Time series of Fb and D1r reveal variability on a characteristic timescale of ~20 days. To determine causality, the authors constructed uniformly sampled daily series (filling gaps with empty entries) and performed a cross‑correlation analysis. Shifting the D1r series relative to Fb by ±5 days, they found the strongest positive correlation when D1r leads Fb by roughly 2 days (correlation coefficient ≈0.6, significant at the 99 % confidence level). In other words, an increase in the accretion signature is followed, after about two days, by a decrease in wind absorption (i.e., an increase in the blue‑wing flux). The reverse shift yields a weaker or negative correlation, supporting the “accretion‑first, wind‑later” scenario.
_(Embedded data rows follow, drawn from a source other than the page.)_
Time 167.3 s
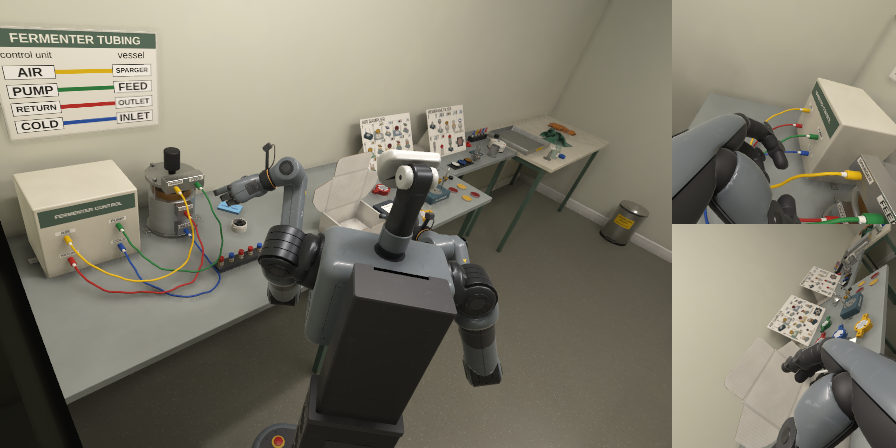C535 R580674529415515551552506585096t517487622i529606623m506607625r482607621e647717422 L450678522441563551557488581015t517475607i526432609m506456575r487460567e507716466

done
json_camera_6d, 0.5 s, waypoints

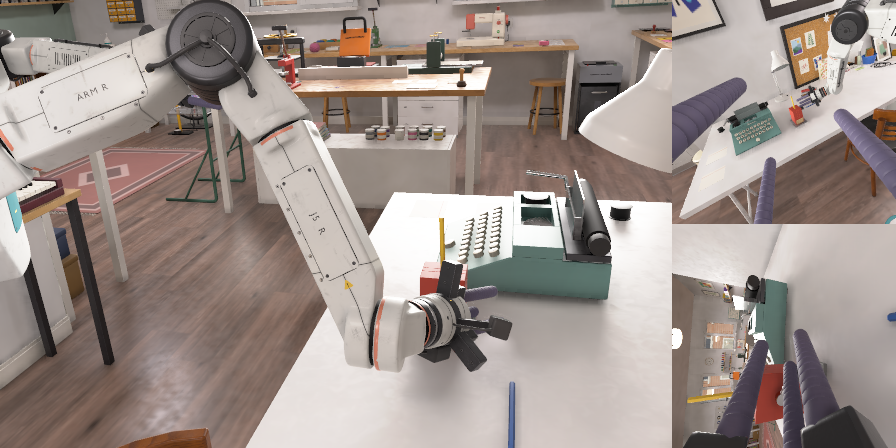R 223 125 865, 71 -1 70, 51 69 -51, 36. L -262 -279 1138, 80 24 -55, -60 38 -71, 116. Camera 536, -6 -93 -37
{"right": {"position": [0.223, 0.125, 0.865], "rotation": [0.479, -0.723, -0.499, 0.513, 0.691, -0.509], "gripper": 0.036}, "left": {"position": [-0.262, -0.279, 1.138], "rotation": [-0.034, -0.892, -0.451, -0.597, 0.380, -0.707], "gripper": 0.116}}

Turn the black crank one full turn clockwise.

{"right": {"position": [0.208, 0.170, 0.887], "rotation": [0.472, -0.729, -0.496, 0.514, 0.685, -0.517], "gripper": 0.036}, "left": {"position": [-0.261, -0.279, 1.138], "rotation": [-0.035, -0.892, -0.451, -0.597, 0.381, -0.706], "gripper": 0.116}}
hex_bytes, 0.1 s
Physically, the authors interpret this lag as a consequence of the star operating in an unstable propeller regime. In this mode, the stellar magnetosphere rotates faster than the Keplerian flow at the truncation radius, so material that reaches the magnetospheric boundary is preferentially expelled in a conical wind rather than accreted. Density waves propagating through the inner disk temporarily enhance the mass loading onto the magnetic field lines, boosting the accretion stream (higher D1r). The increased loading reduces the efficiency of the magnetic propeller, leading to a brief suppression of the wind (lower wind column density, higher Fb). The ~2‑day delay corresponds to the travel time of material from the truncation radius (≈10 ± 4 R⊙, inferred from the maximum red‑shifted velocity of ≈250 km s⁻¹) to the region where the conical wind is launched and becomes optically thick in Hα.
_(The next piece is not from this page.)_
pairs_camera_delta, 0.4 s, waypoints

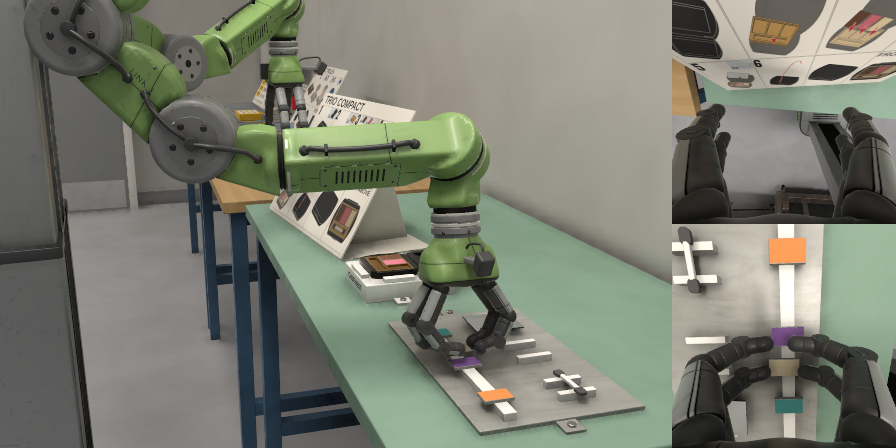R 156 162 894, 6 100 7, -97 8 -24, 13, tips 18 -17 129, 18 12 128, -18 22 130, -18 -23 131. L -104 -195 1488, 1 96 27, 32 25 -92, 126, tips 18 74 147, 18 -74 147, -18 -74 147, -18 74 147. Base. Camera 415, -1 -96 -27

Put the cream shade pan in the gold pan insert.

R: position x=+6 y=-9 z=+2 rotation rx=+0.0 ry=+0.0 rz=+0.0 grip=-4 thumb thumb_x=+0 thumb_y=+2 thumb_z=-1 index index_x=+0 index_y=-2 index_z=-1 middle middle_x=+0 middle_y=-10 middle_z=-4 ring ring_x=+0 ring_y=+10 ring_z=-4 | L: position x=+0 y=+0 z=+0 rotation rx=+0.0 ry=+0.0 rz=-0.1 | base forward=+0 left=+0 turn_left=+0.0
The derived magnetospheric radius (Rm≈10 R⊙) is comparable to the corotation radius, consistent with the star being near the propeller threshold. The tilt of the magnetic dipole relative to the rotation axis is assumed to be small, while the large inclination of the system ensures that both accretion and wind signatures are observable simultaneously. The authors also note that the observed variability does not reflect the stellar rotation period; during continuous 6‑day observing windows (≈two rotations) the line profiles remain essentially unchanged, indicating axial symmetry of the flows on short timescales.
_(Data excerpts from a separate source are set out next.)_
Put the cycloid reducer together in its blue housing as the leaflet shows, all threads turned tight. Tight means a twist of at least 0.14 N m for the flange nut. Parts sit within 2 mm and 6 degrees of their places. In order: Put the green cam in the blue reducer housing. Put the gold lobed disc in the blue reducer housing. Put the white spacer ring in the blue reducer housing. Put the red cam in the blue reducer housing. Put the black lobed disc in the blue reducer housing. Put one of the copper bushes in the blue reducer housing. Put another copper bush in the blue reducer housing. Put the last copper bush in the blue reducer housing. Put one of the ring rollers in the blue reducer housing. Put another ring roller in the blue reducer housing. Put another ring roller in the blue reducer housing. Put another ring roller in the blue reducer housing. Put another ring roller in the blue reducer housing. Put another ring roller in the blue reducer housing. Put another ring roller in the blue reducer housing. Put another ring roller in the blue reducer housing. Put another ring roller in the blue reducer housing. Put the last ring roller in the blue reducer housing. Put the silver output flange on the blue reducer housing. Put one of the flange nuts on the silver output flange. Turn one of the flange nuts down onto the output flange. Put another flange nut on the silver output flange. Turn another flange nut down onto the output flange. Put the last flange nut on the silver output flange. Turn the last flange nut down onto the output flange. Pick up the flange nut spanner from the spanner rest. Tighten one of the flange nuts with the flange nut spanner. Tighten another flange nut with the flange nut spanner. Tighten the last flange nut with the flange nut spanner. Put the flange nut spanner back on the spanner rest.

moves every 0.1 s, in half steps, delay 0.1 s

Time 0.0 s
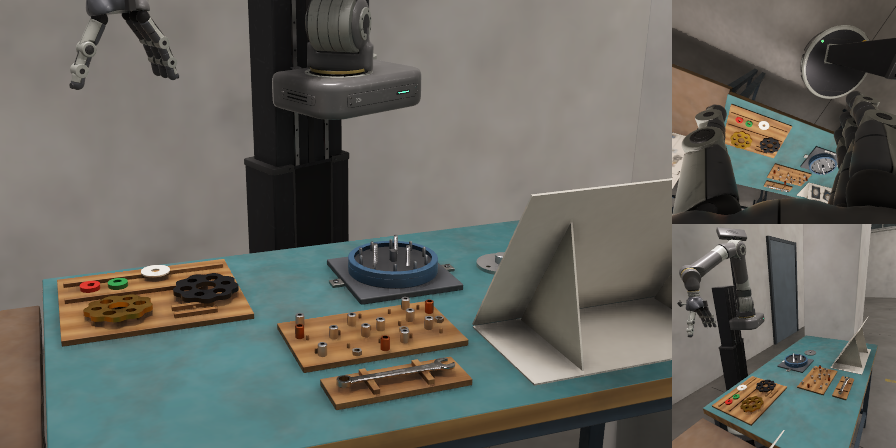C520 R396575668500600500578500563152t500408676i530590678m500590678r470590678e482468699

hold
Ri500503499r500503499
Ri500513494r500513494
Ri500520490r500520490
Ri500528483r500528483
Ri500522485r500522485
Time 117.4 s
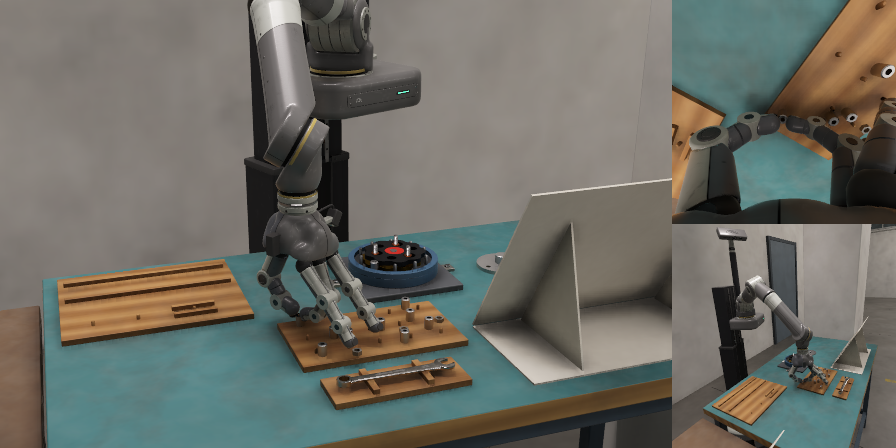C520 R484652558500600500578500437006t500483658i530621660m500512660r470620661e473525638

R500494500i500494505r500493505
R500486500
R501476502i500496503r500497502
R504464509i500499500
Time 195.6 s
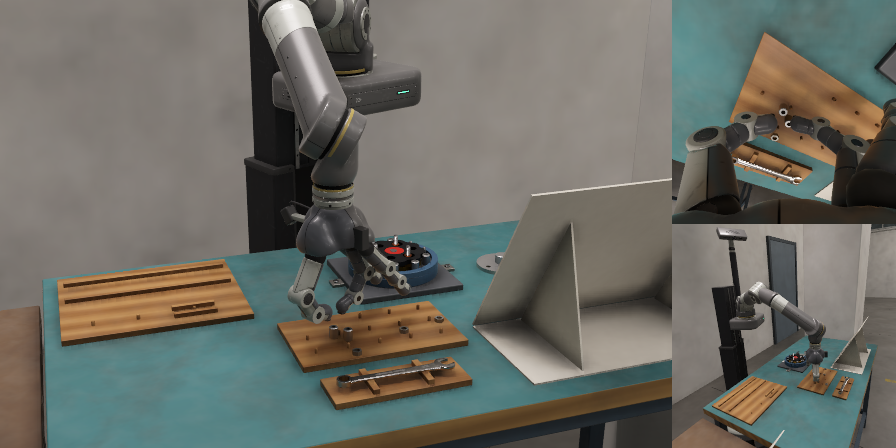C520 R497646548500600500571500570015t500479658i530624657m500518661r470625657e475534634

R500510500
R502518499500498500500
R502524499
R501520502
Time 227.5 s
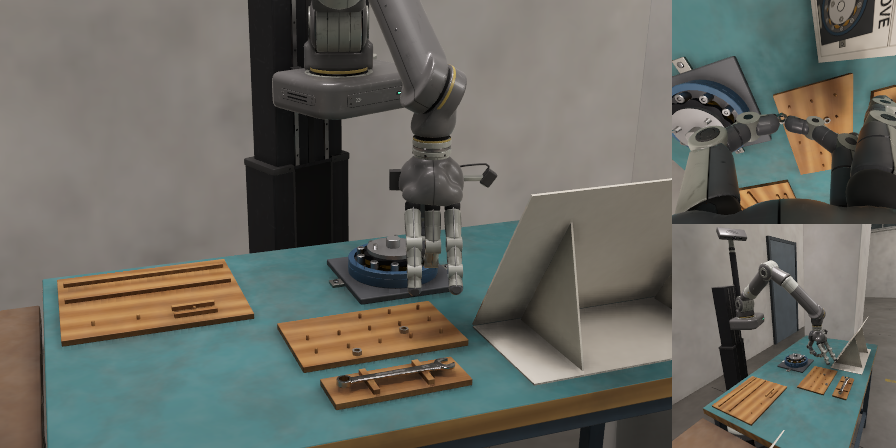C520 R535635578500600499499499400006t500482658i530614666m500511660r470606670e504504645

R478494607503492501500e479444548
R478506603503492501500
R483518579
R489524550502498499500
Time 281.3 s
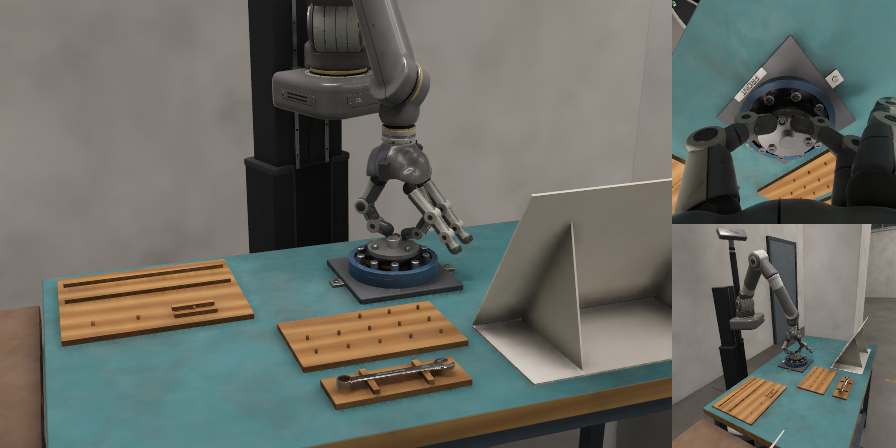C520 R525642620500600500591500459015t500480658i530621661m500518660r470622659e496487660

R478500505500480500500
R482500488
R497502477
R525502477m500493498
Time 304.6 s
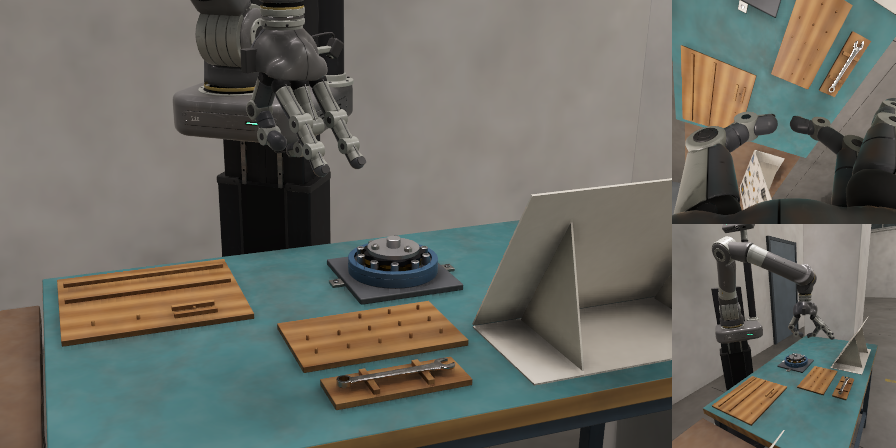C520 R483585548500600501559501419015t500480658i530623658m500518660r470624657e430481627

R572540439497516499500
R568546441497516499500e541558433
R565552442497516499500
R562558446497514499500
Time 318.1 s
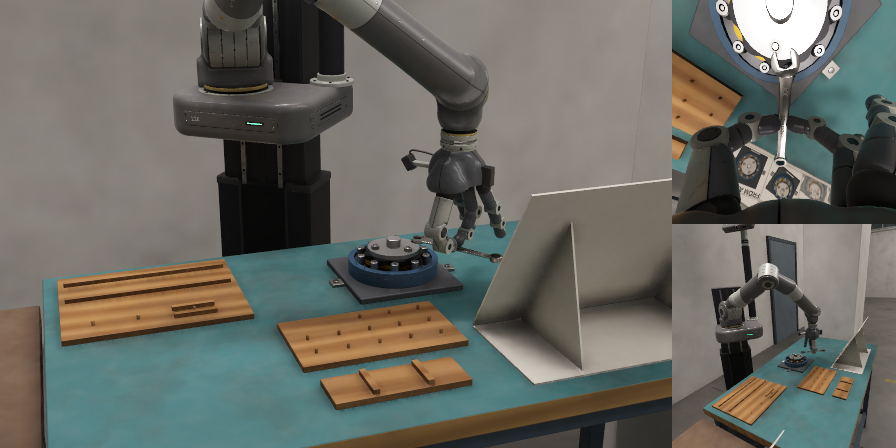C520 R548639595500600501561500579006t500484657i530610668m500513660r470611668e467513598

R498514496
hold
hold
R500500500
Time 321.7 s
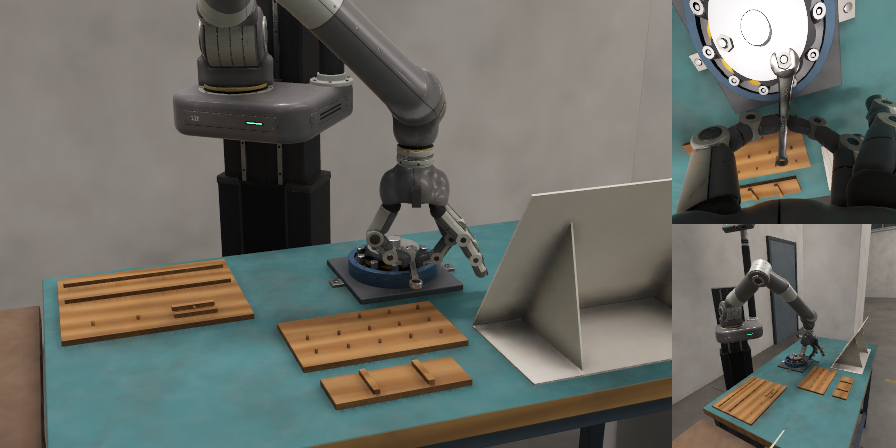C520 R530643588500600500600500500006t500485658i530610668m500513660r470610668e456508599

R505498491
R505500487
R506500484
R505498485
The paper situates its findings within the broader context of CTTS studies. Earlier works reported quasi‑periodic photometric variations (≈377 d) possibly linked to orbiting dust clumps, a 23‑day UV Mg I line modulation, and a 21.6‑day Hα flux periodicity attributed to density streams in the disk wind at ~0.2 AU. The present 20‑day accretion–wind cycle and the 2‑day lag add a new layer of dynamical behavior, directly linking inner‑disk density perturbations to magnetospheric processes. The authors argue that the conical wind model (Romanova et al. 2009) and the unstable propeller framework (e.g., Lii et al. 2014) together explain the observed phenomenology.
In conclusion, the study provides compelling observational evidence that RY Tau’s accretion and wind activities are causally linked with a measurable time lag, governed by the geometry of the tilted magnetosphere and the opening angle of the conical wind. The results support the view that RY Tau operates in an unstable propeller mode, with disk density waves driving episodic enhancements of accretion that temporarily suppress the wind. The work demonstrates the power of long‑term, high‑resolution monitoring combined with quantitative time‑series analysis to uncover causal relationships in young stellar objects. Future work suggested includes denser temporal coverage, multi‑line diagnostics (e.g., He I 5876 Å, Ca II IR triplet), and 3‑D magnetohydrodynamic simulations to refine the physical parameters of the propeller transition and the wind launching region.